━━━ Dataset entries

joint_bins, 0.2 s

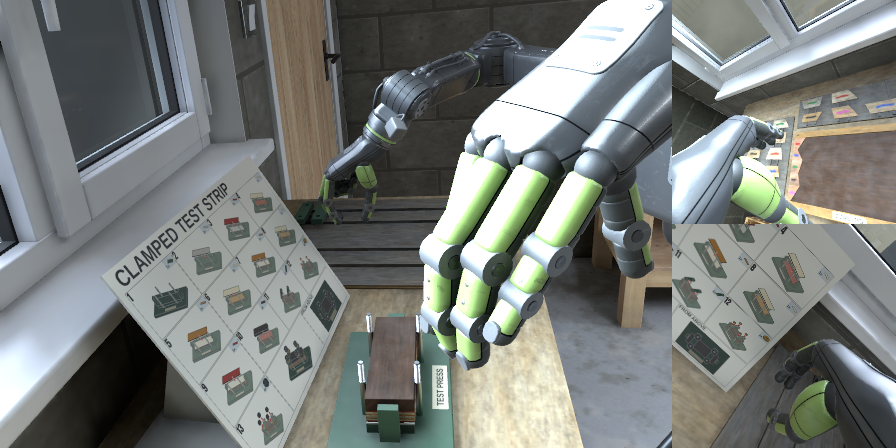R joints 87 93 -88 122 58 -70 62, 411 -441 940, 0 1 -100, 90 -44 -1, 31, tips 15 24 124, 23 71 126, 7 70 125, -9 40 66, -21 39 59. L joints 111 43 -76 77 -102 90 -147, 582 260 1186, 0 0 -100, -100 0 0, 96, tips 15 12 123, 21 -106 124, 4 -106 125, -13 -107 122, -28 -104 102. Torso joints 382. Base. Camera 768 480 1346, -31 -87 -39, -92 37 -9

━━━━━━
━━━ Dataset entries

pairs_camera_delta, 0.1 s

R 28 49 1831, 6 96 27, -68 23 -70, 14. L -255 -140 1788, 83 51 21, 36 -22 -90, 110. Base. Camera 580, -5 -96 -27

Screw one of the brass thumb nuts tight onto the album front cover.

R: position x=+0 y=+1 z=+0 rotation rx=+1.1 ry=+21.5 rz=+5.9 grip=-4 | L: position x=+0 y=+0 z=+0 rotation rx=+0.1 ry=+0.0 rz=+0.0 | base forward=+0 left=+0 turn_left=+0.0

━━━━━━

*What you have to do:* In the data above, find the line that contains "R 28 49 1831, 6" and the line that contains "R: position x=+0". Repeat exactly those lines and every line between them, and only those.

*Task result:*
R 28 49 1831, 6 96 27, -68 23 -70, 14. L -255 -140 1788, 83 51 21, 36 -22 -90, 110. Base. Camera 580, -5 -96 -27

Screw one of the brass thumb nuts tight onto the album front cover.

R: position x=+0 y=+1 z=+0 rotation rx=+1.1 ry=+21.5 rz=+5.9 grip=-4 | L: position x=+0 y=+0 z=+0 rotation rx=+0.1 ry=+0.0 rz=+0.0 | base forward=+0 left=+0 turn_left=+0.0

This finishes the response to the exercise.